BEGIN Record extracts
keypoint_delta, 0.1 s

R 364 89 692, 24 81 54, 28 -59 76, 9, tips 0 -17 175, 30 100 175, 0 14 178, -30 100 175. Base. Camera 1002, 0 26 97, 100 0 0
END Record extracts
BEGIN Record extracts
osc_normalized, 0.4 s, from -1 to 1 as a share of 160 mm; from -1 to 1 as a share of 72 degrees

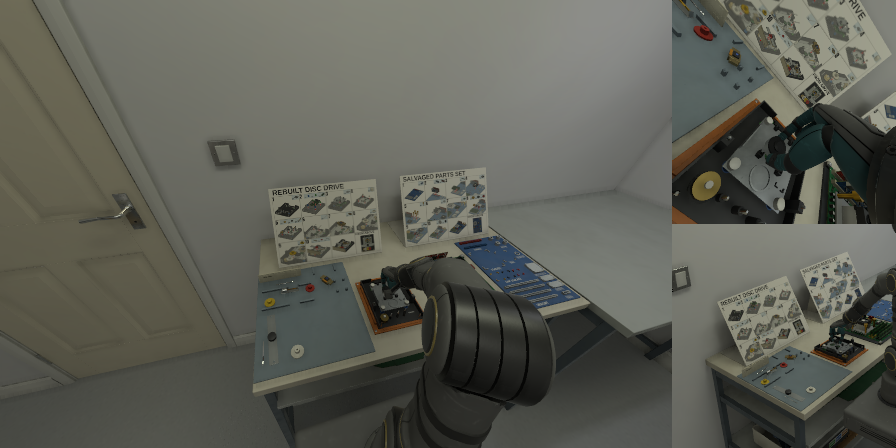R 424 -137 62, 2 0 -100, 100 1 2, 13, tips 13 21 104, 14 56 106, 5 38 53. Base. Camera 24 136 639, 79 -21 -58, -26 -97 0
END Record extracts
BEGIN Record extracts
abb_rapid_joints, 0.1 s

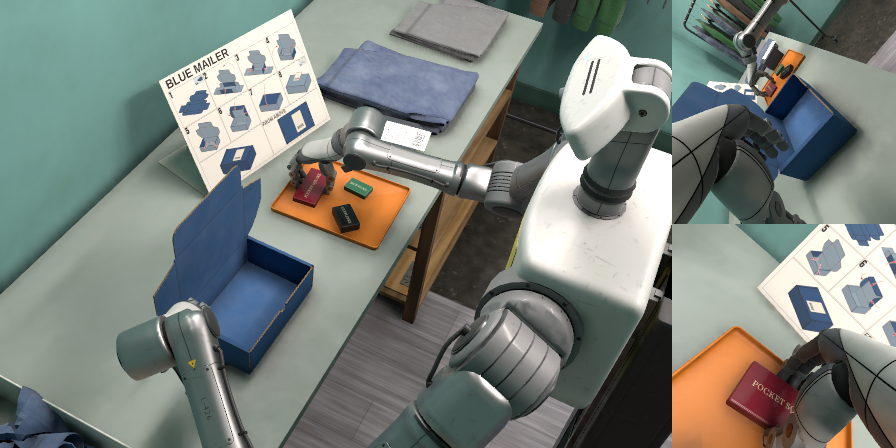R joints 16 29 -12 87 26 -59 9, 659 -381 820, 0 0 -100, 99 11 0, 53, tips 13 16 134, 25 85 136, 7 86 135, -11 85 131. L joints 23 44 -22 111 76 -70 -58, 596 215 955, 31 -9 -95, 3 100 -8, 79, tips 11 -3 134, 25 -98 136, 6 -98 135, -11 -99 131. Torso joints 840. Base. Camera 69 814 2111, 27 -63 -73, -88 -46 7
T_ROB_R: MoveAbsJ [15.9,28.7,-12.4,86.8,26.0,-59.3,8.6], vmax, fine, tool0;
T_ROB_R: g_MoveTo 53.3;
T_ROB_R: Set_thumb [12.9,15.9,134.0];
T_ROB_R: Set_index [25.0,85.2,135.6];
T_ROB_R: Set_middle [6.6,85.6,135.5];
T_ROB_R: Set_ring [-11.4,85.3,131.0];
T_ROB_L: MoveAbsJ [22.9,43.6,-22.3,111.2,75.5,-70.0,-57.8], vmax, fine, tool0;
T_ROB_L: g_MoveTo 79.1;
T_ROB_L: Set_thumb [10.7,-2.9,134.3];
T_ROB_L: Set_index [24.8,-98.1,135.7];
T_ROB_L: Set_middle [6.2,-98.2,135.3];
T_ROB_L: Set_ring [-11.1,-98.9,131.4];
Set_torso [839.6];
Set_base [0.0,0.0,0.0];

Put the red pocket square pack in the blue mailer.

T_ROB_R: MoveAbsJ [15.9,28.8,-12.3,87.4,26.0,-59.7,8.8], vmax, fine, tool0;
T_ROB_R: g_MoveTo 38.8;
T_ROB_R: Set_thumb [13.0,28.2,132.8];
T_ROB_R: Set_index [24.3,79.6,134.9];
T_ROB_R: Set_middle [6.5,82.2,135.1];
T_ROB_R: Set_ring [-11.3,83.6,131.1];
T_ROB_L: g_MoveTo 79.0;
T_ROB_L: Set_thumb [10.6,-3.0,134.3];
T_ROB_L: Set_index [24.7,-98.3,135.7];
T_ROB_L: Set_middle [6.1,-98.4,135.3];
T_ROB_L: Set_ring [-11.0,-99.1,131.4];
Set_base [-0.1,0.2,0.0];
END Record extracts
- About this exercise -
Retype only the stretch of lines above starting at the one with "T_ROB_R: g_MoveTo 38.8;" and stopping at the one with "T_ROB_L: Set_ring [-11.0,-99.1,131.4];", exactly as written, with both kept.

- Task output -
T_ROB_R: g_MoveTo 38.8;
T_ROB_R: Set_thumb [13.0,28.2,132.8];
T_ROB_R: Set_index [24.3,79.6,134.9];
T_ROB_R: Set_middle [6.5,82.2,135.1];
T_ROB_R: Set_ring [-11.3,83.6,131.1];
T_ROB_L: g_MoveTo 79.0;
T_ROB_L: Set_thumb [10.6,-3.0,134.3];
T_ROB_L: Set_index [24.7,-98.3,135.7];
T_ROB_L: Set_middle [6.1,-98.4,135.3];
T_ROB_L: Set_ring [-11.0,-99.1,131.4];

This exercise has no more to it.